Apprezzo in particolare la presa di coscienza che i posti di lavoro non sono creati dalle leggi, ma dalle imprese. Pare un’ovvietà, ma negli anni della spesa pubblica allegra si è creduto il contrario e i risultati li osserviamo bene ora. Non mi convince invece l’esaltazione di quelli che Ferrera chiama “i lavori nuovi in settori nuovi”. Tema importante, è indubbio. Meno però dell’esigenza di riflettere sul nuovo modo di lavorare nei settori vecchi. Quali nuove professioni? Quale l’evoluzione delle professioni tradizionali? Quali le nuove competenze richieste? E quindi quale nuova formazione dei giovani e degli adulti? Non si discute di questo, neanche nel Jobs Act di Renzi. Forse si crede che la green economy come per magia assorba più occupazione del settore metalmeccanico o del commercio al dettaglio o del piccolo artigianato?

E’ troppo timida la proposta nel superamento dell’articolo 18?

Sì, troppo timida. Forse per opportunità politica. Ma è ormai un tema di retroguardia che merita di essere adattato al mercato del lavoro moderno, guardando alle molte e diverse pratiche degli altri Paesi europei.

Perché puntare sul contratto unico a tempo indeterminato? Se lo chiedeva giorni fa Giuliano Cazzola prima della presentazione del Jobs Act.

Se non si ha conoscenza diretta della varietà delle attività di impresa e delle modalità di collaborazione alla stessa e si crede che “semplificazione” sia solo sinonimo di “diminuzione” ovvio tendere verso una soluzione unica e omnicomprensiva.. Ad ogni modo nel documento di Renzi non mai citata la parola “unico”. Si parla solo di generica riduzione delle forme contrattuali e di un “contratto di inserimento a tempo indeterminato a tutele crescenti”, che in parte già esiste per i giovani ed è l’apprendistato e per tutti gli altri potrebbe essere nient’altro che un periodo di prova lungo.

Ma secondo lei siamo sicuri che nuove norme sul lavoro producono nuovo lavoro?

Siamo assolutamente certi del contrario. Le norme sul lavoro, sia vecchie che nuove, non producono nulla.

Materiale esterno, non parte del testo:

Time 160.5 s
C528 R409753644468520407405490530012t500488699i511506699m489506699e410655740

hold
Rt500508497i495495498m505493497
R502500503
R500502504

Al massimo possono incoraggiare la propensione ad assumere degli imprenditori e facilitare le assunzioni, ma la storia (e i dati sugli esiti) degli interventi più recenti, dalla Riforma Fornero al Pacchetto Letta Giovannini, dimostrano che questo intento è fallito. Si faccia di tutto per rendere più fluida e vivace l’economia del Paese e di conseguenza riprenderà anche l’occupazione.